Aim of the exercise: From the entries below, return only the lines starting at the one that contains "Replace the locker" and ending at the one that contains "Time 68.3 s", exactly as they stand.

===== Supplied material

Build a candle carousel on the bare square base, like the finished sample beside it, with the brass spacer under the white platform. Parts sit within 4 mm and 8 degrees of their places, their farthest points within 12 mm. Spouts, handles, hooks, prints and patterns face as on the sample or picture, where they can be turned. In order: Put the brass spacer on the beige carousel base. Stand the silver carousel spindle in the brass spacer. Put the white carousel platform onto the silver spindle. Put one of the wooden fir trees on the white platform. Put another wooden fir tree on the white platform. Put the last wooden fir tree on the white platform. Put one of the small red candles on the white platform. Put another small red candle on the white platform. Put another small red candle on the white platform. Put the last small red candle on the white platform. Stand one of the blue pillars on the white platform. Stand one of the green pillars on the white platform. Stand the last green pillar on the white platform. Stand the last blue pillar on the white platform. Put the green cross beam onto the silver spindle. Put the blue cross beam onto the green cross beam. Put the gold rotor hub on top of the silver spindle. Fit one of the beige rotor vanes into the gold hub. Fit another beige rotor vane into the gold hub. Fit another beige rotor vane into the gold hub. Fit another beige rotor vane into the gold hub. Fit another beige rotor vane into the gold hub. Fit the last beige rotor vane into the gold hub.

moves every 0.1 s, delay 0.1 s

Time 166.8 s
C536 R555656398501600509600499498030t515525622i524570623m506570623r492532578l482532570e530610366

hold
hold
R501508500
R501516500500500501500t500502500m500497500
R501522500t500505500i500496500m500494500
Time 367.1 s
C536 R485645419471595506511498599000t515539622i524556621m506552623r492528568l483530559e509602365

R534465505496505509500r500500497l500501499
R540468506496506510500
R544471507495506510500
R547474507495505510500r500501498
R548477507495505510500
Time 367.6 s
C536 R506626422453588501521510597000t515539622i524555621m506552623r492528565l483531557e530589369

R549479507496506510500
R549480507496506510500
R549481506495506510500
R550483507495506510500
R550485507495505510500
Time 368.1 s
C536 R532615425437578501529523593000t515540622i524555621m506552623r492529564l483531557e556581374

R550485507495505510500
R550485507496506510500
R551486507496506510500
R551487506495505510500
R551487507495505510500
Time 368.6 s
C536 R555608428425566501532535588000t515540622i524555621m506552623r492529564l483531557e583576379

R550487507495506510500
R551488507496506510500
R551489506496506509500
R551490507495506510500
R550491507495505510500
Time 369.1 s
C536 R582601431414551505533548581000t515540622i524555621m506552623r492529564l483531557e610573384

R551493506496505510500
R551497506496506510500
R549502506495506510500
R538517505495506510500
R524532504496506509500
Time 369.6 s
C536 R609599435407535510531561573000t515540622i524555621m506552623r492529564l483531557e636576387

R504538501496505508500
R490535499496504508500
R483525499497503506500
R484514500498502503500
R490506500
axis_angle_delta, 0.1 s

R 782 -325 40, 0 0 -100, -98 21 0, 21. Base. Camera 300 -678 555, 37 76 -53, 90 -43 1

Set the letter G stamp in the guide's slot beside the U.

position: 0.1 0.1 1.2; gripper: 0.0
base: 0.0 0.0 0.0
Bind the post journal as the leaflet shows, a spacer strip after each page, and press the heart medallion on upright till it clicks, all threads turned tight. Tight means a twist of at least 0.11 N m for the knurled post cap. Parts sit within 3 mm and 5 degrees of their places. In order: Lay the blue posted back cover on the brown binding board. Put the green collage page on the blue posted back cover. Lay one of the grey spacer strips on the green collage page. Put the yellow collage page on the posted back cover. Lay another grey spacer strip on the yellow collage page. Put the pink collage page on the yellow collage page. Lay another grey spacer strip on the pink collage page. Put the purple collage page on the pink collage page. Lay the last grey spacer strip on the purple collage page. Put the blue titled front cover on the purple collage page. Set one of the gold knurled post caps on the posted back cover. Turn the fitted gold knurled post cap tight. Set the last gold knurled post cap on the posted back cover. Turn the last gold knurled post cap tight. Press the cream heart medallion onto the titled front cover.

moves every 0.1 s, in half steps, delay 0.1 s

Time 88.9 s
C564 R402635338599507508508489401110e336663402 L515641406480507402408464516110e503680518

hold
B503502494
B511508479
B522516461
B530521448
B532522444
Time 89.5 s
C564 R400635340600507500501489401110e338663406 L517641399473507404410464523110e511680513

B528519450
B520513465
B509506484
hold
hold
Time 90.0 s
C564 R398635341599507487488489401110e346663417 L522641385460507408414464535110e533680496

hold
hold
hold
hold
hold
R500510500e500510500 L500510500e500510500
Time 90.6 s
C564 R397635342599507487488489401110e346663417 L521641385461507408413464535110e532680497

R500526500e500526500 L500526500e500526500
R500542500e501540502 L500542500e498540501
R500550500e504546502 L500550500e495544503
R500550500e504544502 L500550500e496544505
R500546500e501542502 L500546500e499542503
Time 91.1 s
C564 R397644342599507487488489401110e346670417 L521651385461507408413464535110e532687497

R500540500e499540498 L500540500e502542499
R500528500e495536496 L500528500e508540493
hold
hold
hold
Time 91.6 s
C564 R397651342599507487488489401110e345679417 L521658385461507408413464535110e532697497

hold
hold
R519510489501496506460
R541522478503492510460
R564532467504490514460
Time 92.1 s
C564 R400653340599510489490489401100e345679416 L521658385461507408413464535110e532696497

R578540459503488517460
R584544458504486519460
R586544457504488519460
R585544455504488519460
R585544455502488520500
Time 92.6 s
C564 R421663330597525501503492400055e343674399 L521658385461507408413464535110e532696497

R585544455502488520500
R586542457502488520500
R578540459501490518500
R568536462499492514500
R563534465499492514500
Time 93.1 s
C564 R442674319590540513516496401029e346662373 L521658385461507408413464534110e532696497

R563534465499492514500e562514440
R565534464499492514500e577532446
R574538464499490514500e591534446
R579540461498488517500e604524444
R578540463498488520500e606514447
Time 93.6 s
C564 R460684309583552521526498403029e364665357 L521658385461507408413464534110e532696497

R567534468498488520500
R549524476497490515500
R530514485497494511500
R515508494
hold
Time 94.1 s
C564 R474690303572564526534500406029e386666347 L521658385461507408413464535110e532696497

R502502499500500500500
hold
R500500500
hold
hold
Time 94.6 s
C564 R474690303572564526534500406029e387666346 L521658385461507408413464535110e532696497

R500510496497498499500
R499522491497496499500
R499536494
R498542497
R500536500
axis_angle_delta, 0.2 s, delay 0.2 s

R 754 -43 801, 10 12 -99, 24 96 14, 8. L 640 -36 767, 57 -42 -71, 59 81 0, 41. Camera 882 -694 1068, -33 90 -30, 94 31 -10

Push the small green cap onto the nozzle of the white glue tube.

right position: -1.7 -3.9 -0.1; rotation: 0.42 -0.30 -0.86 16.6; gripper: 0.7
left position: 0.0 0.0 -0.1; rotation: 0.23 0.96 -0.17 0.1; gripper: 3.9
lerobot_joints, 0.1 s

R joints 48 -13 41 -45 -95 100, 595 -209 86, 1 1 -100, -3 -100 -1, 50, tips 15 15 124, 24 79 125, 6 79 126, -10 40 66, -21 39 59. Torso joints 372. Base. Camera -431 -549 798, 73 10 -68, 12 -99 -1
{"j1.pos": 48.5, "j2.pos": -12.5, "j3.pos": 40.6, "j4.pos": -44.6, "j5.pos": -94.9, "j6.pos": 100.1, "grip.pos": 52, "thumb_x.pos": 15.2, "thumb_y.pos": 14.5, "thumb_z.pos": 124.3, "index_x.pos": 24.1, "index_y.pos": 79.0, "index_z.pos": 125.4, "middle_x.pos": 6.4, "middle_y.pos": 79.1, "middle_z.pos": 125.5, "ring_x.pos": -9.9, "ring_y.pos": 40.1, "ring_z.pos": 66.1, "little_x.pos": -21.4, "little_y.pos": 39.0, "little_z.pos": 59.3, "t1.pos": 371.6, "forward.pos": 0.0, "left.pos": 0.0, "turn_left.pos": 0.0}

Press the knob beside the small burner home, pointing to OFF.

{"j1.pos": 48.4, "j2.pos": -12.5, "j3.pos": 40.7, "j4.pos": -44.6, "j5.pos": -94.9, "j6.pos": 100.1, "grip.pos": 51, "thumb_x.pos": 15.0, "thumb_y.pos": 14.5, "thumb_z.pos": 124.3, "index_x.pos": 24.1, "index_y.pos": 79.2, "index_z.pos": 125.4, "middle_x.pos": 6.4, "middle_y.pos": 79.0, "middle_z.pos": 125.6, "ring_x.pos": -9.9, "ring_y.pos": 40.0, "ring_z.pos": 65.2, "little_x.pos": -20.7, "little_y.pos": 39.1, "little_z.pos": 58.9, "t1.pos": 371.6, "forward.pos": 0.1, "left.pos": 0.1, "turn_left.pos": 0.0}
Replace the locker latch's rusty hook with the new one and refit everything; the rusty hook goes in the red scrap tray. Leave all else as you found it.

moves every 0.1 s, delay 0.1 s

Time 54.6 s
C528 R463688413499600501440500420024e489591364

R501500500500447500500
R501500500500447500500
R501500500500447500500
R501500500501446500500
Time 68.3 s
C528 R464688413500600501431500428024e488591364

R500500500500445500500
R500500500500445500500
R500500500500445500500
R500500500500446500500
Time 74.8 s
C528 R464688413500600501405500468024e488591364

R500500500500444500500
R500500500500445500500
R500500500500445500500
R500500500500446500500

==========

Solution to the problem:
Replace the locker latch's rusty hook with the new one and refit everything; the rusty hook goes in the red scrap tray. Leave all else as you found it.

moves every 0.1 s, delay 0.1 s

Time 54.6 s
C528 R463688413499600501440500420024e489591364

R501500500500447500500
R501500500500447500500
R501500500500447500500
R501500500501446500500
Time 68.3 s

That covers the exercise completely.